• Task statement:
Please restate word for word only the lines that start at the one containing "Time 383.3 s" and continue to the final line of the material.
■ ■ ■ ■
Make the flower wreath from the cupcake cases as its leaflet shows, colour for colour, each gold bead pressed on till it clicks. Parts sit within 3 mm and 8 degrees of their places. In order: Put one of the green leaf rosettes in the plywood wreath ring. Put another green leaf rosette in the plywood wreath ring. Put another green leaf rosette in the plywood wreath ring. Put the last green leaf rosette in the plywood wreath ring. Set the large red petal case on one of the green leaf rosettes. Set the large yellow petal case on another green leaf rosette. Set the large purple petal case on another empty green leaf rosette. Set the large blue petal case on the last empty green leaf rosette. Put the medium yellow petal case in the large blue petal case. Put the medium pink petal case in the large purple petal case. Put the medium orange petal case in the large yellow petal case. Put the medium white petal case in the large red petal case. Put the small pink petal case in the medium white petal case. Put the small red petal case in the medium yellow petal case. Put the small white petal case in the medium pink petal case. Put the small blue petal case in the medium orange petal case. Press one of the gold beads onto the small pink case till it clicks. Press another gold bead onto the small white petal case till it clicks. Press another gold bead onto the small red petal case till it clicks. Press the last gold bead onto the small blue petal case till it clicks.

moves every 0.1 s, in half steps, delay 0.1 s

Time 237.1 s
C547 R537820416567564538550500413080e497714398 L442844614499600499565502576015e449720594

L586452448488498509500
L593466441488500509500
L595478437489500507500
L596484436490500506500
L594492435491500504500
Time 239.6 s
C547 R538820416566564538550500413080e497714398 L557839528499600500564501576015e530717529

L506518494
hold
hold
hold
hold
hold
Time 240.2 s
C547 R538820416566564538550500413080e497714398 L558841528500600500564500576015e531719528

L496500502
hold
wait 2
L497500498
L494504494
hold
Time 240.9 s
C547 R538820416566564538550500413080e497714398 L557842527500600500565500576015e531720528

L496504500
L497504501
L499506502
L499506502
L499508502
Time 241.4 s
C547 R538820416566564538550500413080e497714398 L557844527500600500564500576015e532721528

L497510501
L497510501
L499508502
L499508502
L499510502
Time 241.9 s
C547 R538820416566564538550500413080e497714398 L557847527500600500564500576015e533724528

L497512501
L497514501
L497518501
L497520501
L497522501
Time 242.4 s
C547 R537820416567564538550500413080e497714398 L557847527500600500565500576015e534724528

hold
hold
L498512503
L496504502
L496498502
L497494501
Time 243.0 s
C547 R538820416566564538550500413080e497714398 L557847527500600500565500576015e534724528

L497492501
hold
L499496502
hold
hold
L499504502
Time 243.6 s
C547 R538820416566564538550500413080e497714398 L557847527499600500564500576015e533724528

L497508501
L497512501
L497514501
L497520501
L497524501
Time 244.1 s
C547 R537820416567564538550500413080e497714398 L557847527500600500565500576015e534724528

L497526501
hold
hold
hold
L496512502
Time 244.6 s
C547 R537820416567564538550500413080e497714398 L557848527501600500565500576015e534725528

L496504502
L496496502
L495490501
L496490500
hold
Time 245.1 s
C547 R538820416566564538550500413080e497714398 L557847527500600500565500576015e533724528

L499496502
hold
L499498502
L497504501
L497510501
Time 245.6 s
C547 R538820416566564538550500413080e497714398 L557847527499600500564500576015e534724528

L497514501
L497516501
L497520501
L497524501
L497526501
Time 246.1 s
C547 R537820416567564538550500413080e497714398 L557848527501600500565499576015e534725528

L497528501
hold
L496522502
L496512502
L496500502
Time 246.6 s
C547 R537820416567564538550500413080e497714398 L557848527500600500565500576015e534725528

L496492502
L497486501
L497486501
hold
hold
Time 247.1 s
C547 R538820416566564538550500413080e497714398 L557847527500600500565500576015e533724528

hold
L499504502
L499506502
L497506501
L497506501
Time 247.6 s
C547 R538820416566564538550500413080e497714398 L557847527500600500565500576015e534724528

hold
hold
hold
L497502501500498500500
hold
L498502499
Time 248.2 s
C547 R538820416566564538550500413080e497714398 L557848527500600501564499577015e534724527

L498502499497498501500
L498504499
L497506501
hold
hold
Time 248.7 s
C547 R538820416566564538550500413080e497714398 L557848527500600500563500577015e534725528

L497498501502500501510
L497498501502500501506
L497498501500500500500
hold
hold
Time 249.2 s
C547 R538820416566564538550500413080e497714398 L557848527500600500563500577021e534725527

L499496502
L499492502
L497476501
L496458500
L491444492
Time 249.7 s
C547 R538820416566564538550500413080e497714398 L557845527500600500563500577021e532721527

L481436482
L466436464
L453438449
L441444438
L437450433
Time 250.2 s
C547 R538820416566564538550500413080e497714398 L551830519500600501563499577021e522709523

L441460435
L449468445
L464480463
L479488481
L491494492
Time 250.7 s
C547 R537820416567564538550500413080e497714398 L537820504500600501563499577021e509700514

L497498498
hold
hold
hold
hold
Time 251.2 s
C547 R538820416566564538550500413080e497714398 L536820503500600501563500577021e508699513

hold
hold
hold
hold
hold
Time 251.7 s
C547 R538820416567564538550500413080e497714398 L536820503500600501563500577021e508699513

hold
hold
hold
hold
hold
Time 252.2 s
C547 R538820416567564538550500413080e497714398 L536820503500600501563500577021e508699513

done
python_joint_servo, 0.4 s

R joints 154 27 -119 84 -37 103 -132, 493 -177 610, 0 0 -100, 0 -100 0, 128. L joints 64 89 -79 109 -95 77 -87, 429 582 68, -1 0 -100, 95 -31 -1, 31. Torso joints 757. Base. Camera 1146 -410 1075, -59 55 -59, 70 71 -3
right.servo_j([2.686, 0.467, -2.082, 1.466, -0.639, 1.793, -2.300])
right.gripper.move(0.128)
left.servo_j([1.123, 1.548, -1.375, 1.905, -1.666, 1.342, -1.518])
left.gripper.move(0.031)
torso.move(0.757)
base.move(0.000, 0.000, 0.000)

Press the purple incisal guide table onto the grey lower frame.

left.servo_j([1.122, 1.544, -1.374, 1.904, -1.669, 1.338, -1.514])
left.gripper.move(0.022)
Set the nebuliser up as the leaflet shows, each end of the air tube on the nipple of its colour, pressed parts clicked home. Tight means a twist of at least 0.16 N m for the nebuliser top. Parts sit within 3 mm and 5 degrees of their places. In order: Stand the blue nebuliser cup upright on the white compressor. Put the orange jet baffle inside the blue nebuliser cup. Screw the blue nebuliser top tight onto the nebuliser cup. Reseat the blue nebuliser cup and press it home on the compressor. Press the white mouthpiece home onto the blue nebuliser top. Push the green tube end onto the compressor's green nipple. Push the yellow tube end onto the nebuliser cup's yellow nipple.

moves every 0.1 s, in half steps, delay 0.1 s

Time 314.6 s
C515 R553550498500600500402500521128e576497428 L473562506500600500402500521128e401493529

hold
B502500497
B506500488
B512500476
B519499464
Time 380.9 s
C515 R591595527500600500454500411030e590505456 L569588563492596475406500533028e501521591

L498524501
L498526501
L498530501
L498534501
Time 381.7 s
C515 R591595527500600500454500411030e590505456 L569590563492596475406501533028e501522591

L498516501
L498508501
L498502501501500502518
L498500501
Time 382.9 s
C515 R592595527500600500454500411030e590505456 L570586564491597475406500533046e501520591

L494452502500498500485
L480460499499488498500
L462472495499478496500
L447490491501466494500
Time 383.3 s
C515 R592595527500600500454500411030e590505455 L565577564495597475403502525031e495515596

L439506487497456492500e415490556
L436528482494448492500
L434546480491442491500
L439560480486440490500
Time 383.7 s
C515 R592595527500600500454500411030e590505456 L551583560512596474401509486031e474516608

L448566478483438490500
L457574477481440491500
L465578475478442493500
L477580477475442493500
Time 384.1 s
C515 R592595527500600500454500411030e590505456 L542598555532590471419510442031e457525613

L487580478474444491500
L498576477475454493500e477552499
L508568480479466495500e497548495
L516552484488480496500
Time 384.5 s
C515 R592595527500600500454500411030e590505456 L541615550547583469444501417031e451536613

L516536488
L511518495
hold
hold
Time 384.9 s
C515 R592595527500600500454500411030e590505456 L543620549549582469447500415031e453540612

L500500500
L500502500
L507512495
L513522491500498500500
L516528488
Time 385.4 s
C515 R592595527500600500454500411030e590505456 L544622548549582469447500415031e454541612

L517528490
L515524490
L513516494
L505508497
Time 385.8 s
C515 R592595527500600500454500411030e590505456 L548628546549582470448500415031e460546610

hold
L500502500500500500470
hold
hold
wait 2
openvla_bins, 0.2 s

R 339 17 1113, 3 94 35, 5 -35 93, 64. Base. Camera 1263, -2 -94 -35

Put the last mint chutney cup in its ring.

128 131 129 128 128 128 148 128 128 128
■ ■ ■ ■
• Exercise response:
Time 383.3 s
C515 R592595527500600500454500411030e590505455 L565577564495597475403502525031e495515596

L439506487497456492500e415490556
L436528482494448492500
L434546480491442491500
L439560480486440490500
Time 383.7 s
C515 R592595527500600500454500411030e590505456 L551583560512596474401509486031e474516608

L448566478483438490500
L457574477481440491500
L465578475478442493500
L477580477475442493500
Time 384.1 s
C515 R592595527500600500454500411030e590505456 L542598555532590471419510442031e457525613

L487580478474444491500
L498576477475454493500e477552499
L508568480479466495500e497548495
L516552484488480496500
Time 384.5 s
C515 R592595527500600500454500411030e590505456 L541615550547583469444501417031e451536613

L516536488
L511518495
hold
hold
Time 384.9 s
C515 R592595527500600500454500411030e590505456 L543620549549582469447500415031e453540612

L500500500
L500502500
L507512495
L513522491500498500500
L516528488
Time 385.4 s
C515 R592595527500600500454500411030e590505456 L544622548549582469447500415031e454541612

L517528490
L515524490
L513516494
L505508497
Time 385.8 s
C515 R592595527500600500454500411030e590505456 L548628546549582470448500415031e460546610

hold
L500502500500500500470
hold
hold
wait 2
openvla_bins, 0.2 s

R 339 17 1113, 3 94 35, 5 -35 93, 64. Base. Camera 1263, -2 -94 -35

Put the last mint chutney cup in its ring.

128 131 129 128 128 128 148 128 128 128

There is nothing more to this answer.